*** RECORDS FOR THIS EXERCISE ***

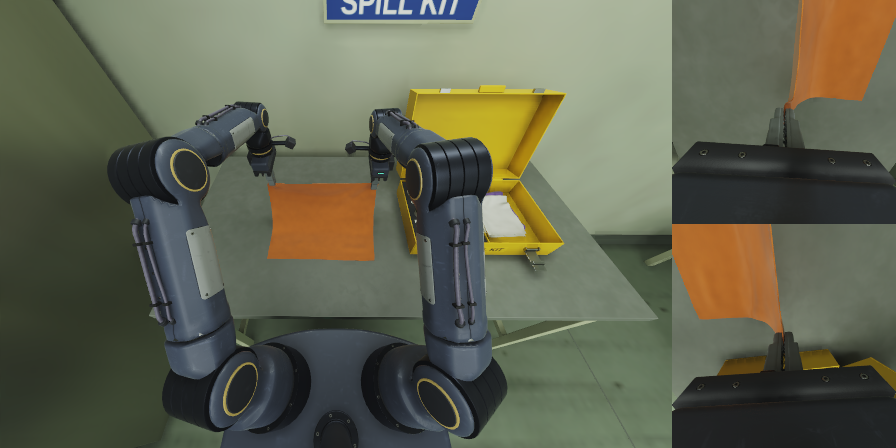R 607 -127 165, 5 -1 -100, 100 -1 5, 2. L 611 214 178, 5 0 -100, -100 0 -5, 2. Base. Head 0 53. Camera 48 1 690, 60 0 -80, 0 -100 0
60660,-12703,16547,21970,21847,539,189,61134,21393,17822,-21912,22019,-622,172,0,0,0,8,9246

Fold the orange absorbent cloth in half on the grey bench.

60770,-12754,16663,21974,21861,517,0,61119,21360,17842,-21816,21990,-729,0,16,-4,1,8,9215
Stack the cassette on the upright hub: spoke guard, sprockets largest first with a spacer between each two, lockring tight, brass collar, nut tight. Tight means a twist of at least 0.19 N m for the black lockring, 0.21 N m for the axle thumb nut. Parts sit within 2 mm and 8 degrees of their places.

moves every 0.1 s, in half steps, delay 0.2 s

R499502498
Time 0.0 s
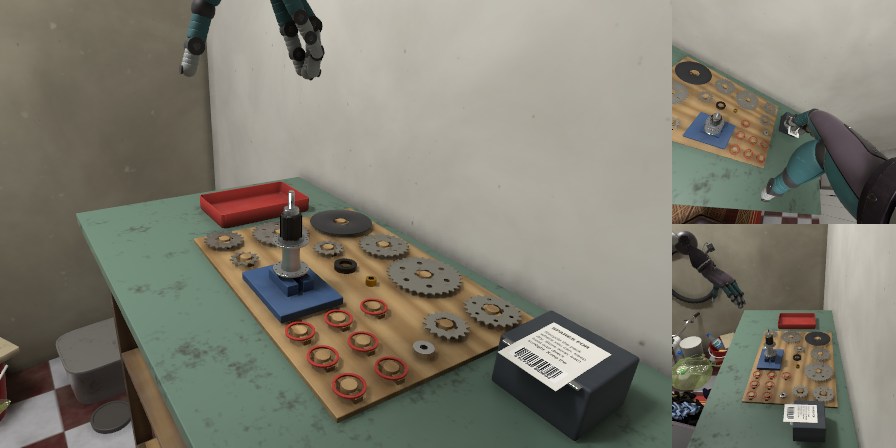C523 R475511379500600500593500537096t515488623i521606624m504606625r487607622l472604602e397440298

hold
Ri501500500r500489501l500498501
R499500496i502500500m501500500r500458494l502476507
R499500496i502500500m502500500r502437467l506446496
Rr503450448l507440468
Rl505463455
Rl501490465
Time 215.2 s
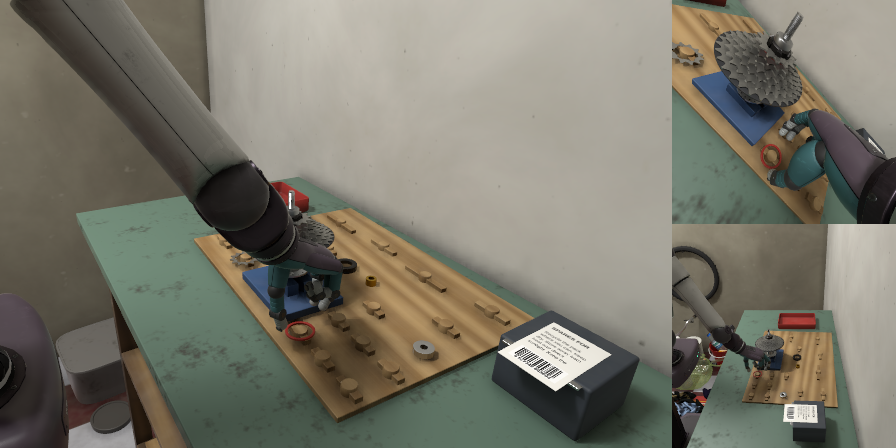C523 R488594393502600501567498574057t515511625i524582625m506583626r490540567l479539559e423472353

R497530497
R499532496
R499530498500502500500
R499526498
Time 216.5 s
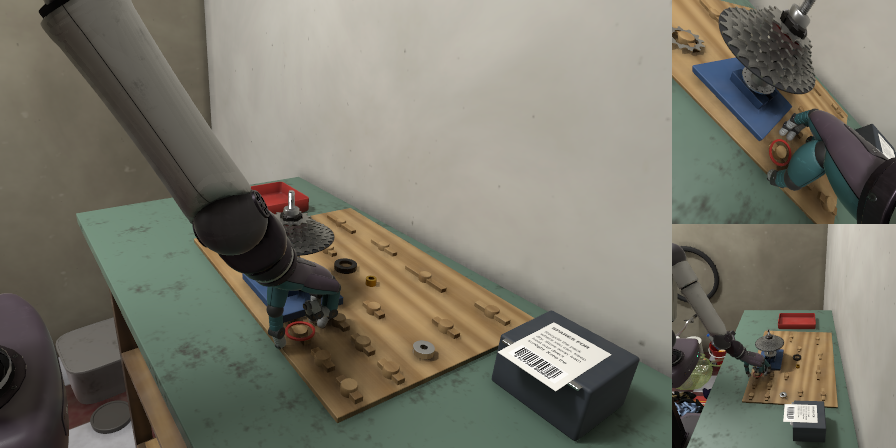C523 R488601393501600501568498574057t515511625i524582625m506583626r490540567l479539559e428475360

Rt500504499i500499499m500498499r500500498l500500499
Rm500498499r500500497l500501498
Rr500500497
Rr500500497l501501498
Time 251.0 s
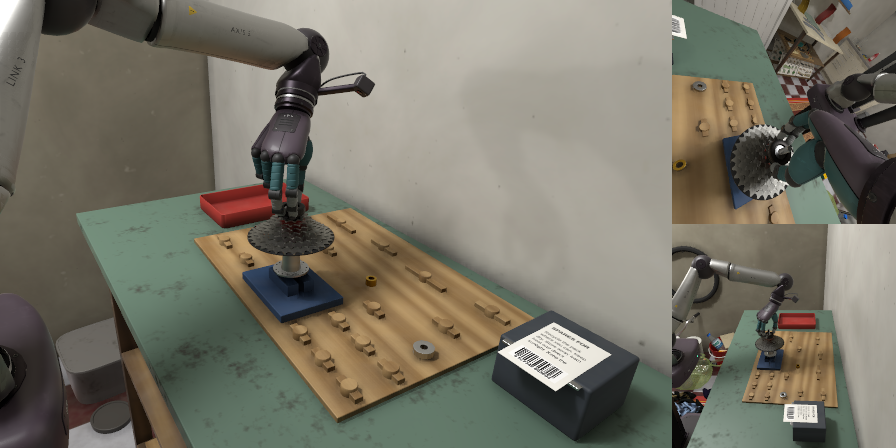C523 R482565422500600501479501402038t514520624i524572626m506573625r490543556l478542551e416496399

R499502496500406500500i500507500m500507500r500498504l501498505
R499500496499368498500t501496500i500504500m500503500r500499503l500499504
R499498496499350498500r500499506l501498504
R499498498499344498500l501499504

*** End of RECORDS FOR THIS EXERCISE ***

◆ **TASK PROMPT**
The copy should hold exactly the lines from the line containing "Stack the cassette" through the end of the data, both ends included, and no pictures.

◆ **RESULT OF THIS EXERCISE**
Stack the cassette on the upright hub: spoke guard, sprockets largest first with a spacer between each two, lockring tight, brass collar, nut tight. Tight means a twist of at least 0.19 N m for the black lockring, 0.21 N m for the axle thumb nut. Parts sit within 2 mm and 8 degrees of their places.

moves every 0.1 s, in half steps, delay 0.2 s

R499502498
Time 0.0 s
C523 R475511379500600500593500537096t515488623i521606624m504606625r487607622l472604602e397440298

hold
Ri501500500r500489501l500498501
R499500496i502500500m501500500r500458494l502476507
R499500496i502500500m502500500r502437467l506446496
Rr503450448l507440468
Rl505463455
Rl501490465
Time 215.2 s
C523 R488594393502600501567498574057t515511625i524582625m506583626r490540567l479539559e423472353

R497530497
R499532496
R499530498500502500500
R499526498
Time 216.5 s
C523 R488601393501600501568498574057t515511625i524582625m506583626r490540567l479539559e428475360

Rt500504499i500499499m500498499r500500498l500500499
Rm500498499r500500497l500501498
Rr500500497
Rr500500497l501501498
Time 251.0 s
C523 R482565422500600501479501402038t514520624i524572626m506573625r490543556l478542551e416496399

R499502496500406500500i500507500m500507500r500498504l501498505
R499500496499368498500t501496500i500504500m500503500r500499503l500499504
R499498496499350498500r500499506l501498504
R499498498499344498500l501499504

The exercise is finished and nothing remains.